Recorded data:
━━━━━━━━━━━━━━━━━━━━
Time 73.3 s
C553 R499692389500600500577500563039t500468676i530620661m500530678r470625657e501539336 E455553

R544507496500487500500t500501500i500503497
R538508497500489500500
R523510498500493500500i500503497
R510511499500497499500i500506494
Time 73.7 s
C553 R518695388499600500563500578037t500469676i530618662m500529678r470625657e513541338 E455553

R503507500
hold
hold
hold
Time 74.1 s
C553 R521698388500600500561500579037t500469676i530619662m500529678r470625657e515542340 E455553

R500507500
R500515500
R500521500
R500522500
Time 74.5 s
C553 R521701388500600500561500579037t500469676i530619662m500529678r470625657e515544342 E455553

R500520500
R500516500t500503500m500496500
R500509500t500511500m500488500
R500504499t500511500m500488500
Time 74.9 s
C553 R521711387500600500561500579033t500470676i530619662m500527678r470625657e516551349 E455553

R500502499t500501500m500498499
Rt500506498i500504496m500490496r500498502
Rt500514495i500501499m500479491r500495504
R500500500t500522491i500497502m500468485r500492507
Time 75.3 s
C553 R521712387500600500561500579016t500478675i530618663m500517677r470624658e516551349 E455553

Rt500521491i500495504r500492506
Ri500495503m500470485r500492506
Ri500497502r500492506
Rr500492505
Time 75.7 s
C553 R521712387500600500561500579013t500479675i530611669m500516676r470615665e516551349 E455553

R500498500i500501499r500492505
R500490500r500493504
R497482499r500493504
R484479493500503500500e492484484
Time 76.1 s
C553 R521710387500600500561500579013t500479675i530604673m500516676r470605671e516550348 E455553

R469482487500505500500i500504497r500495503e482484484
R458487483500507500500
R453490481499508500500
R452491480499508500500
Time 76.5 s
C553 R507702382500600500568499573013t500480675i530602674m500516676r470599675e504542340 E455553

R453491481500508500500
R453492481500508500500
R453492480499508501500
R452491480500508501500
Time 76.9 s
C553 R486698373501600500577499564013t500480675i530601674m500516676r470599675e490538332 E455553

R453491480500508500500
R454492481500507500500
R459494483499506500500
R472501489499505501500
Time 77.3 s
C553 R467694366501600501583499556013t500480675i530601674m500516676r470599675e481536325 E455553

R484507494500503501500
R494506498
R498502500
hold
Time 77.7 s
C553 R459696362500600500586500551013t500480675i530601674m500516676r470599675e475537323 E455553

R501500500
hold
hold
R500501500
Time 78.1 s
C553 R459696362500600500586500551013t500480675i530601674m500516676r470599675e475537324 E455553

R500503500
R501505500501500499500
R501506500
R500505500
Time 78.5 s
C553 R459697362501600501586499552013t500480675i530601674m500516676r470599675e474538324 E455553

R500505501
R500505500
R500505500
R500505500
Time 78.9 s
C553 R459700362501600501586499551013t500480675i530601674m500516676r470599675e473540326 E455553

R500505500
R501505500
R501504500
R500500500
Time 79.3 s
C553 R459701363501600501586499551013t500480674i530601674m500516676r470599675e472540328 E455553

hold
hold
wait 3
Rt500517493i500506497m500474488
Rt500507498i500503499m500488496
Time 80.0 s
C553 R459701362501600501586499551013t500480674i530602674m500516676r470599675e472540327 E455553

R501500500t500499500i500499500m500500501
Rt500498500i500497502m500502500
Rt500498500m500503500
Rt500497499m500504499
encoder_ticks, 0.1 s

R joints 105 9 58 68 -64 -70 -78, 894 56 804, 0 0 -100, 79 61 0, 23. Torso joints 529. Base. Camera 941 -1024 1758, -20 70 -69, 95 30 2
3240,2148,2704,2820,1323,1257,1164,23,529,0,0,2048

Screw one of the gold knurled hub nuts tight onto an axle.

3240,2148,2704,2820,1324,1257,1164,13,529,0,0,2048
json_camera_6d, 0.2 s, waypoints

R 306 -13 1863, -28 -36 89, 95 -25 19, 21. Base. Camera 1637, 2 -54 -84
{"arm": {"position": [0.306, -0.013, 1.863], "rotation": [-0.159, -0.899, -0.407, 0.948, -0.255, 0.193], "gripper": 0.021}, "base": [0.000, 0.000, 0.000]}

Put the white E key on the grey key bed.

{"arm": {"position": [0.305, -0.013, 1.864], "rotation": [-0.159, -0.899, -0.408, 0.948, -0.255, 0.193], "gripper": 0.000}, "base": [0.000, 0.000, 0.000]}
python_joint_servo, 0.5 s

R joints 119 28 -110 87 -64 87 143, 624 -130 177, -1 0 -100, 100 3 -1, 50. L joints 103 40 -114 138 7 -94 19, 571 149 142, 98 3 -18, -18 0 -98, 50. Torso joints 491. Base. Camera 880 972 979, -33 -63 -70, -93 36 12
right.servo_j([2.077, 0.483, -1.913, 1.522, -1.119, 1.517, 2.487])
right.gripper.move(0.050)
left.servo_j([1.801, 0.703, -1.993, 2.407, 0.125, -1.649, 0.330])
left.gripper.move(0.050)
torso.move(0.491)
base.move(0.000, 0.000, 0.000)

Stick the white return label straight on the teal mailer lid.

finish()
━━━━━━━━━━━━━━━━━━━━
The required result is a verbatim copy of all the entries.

Time 73.3 s
C553 R499692389500600500577500563039t500468676i530620661m500530678r470625657e501539336 E455553

R544507496500487500500t500501500i500503497
R538508497500489500500
R523510498500493500500i500503497
R510511499500497499500i500506494
Time 73.7 s
C553 R518695388499600500563500578037t500469676i530618662m500529678r470625657e513541338 E455553

R503507500
hold
hold
hold
Time 74.1 s
C553 R521698388500600500561500579037t500469676i530619662m500529678r470625657e515542340 E455553

R500507500
R500515500
R500521500
R500522500
Time 74.5 s
C553 R521701388500600500561500579037t500469676i530619662m500529678r470625657e515544342 E455553

R500520500
R500516500t500503500m500496500
R500509500t500511500m500488500
R500504499t500511500m500488500
Time 74.9 s
C553 R521711387500600500561500579033t500470676i530619662m500527678r470625657e516551349 E455553

R500502499t500501500m500498499
Rt500506498i500504496m500490496r500498502
Rt500514495i500501499m500479491r500495504
R500500500t500522491i500497502m500468485r500492507
Time 75.3 s
C553 R521712387500600500561500579016t500478675i530618663m500517677r470624658e516551349 E455553

Rt500521491i500495504r500492506
Ri500495503m500470485r500492506
Ri500497502r500492506
Rr500492505
Time 75.7 s
C553 R521712387500600500561500579013t500479675i530611669m500516676r470615665e516551349 E455553

R500498500i500501499r500492505
R500490500r500493504
R497482499r500493504
R484479493500503500500e492484484
Time 76.1 s
C553 R521710387500600500561500579013t500479675i530604673m500516676r470605671e516550348 E455553

R469482487500505500500i500504497r500495503e482484484
R458487483500507500500
R453490481499508500500
R452491480499508500500
Time 76.5 s
C553 R507702382500600500568499573013t500480675i530602674m500516676r470599675e504542340 E455553

R453491481500508500500
R453492481500508500500
R453492480499508501500
R452491480500508501500
Time 76.9 s
C553 R486698373501600500577499564013t500480675i530601674m500516676r470599675e490538332 E455553

R453491480500508500500
R454492481500507500500
R459494483499506500500
R472501489499505501500
Time 77.3 s
C553 R467694366501600501583499556013t500480675i530601674m500516676r470599675e481536325 E455553

R484507494500503501500
R494506498
R498502500
hold
Time 77.7 s
C553 R459696362500600500586500551013t500480675i530601674m500516676r470599675e475537323 E455553

R501500500
hold
hold
R500501500
Time 78.1 s
C553 R459696362500600500586500551013t500480675i530601674m500516676r470599675e475537324 E455553

R500503500
R501505500501500499500
R501506500
R500505500
Time 78.5 s
C553 R459697362501600501586499552013t500480675i530601674m500516676r470599675e474538324 E455553

R500505501
R500505500
R500505500
R500505500
Time 78.9 s
C553 R459700362501600501586499551013t500480675i530601674m500516676r470599675e473540326 E455553

R500505500
R501505500
R501504500
R500500500
Time 79.3 s
C553 R459701363501600501586499551013t500480674i530601674m500516676r470599675e472540328 E455553

hold
hold
wait 3
Rt500517493i500506497m500474488
Rt500507498i500503499m500488496
Time 80.0 s
C553 R459701362501600501586499551013t500480674i530602674m500516676r470599675e472540327 E455553

R501500500t500499500i500499500m500500501
Rt500498500i500497502m500502500
Rt500498500m500503500
Rt500497499m500504499
encoder_ticks, 0.1 s

R joints 105 9 58 68 -64 -70 -78, 894 56 804, 0 0 -100, 79 61 0, 23. Torso joints 529. Base. Camera 941 -1024 1758, -20 70 -69, 95 30 2
3240,2148,2704,2820,1323,1257,1164,23,529,0,0,2048

Screw one of the gold knurled hub nuts tight onto an axle.

3240,2148,2704,2820,1324,1257,1164,13,529,0,0,2048
json_camera_6d, 0.2 s, waypoints

R 306 -13 1863, -28 -36 89, 95 -25 19, 21. Base. Camera 1637, 2 -54 -84
{"arm": {"position": [0.306, -0.013, 1.863], "rotation": [-0.159, -0.899, -0.407, 0.948, -0.255, 0.193], "gripper": 0.021}, "base": [0.000, 0.000, 0.000]}

Put the white E key on the grey key bed.

{"arm": {"position": [0.305, -0.013, 1.864], "rotation": [-0.159, -0.899, -0.408, 0.948, -0.255, 0.193], "gripper": 0.000}, "base": [0.000, 0.000, 0.000]}
python_joint_servo, 0.5 s

R joints 119 28 -110 87 -64 87 143, 624 -130 177, -1 0 -100, 100 3 -1, 50. L joints 103 40 -114 138 7 -94 19, 571 149 142, 98 3 -18, -18 0 -98, 50. Torso joints 491. Base. Camera 880 972 979, -33 -63 -70, -93 36 12
right.servo_j([2.077, 0.483, -1.913, 1.522, -1.119, 1.517, 2.487])
right.gripper.move(0.050)
left.servo_j([1.801, 0.703, -1.993, 2.407, 0.125, -1.649, 0.330])
left.gripper.move(0.050)
torso.move(0.491)
base.move(0.000, 0.000, 0.000)

Stick the white return label straight on the teal mailer lid.

finish()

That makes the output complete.